Engineering professional and PhD Student, Adam’s research is primarily on the development of soils in off-Earth environments.

Mark Ciotola

Mark Ciotola is a lecturer at San Francisco State University. Ciotola has worked at the NASA Ames Research Center, Genentech, Applied Biosystems, Monash University and the Swinburne University of Technology. His start-up SustainSpace received the 2017 Astrosat & Huntsville Prize and the 2017 Space Exploration Masters Overall Winner Prize for most innovative business idea. He is also an advisor to several start-ups. He holds a B.A. in Physics, an MBA, JD and graduate coursework in bioinformatics and space sciences,

Dr. Duncan Hitchens

Dr, Hitchens is an Entrepreneur and Vice President of Lynntech Inc., a company that he co-founded in 1990. He has managed cutting edge innovation programs for 30 years, delivering research results across multiple fields including: medical devices, biotech, materials, energy and data science. Dr Hitchens and colleagues at Lynntech have had a long-time interest in innovative technology to support manned space exploration. Much of this research has focused on applying electrochemical science to solve problems of water recovery, air revitalization and waste management for regenerative closed life support systems.

Dr. Marshall Porterfield

Professor Porterfield has been working in the field of space biology for over 30 years focusing on bioregenerative life support and microgravity biophysics. He worked on some of the earliest spaceflight experiments with hydroponics and LED lighting systems. From 2011-2016 he led NASA’s Space Life and Physical Sciences Division, and is the originator of NASA GeneLAB, The Twins Experiment, and the Physical Sciences Informatics System. He also oversaw NASA Cold Atom Lab, Veggie and established the ISS Rodent Research Program.

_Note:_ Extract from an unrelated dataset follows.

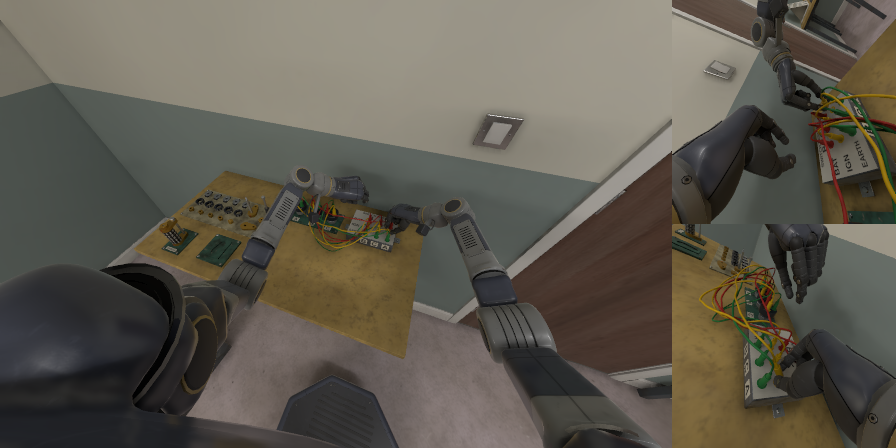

Over his career he has played an instrumental role in establishing the biophysical foundations for understanding plant and crop systems in space. At NASA headquarters he initiated GeneLab as an Open-Science initiative to create an integrated systems omics platform (BioSystomics)TM for emerging capabilities in personal medicine, precision agriculture, ecological engineering, and bioregenerative life support. Now as Chief Scientist and Engineer of Pulsar Exploration Industries he is leading the development of next-generation human space exploration systems based on the application of BioSystomicsTM in the emerging field of Bioastronautics.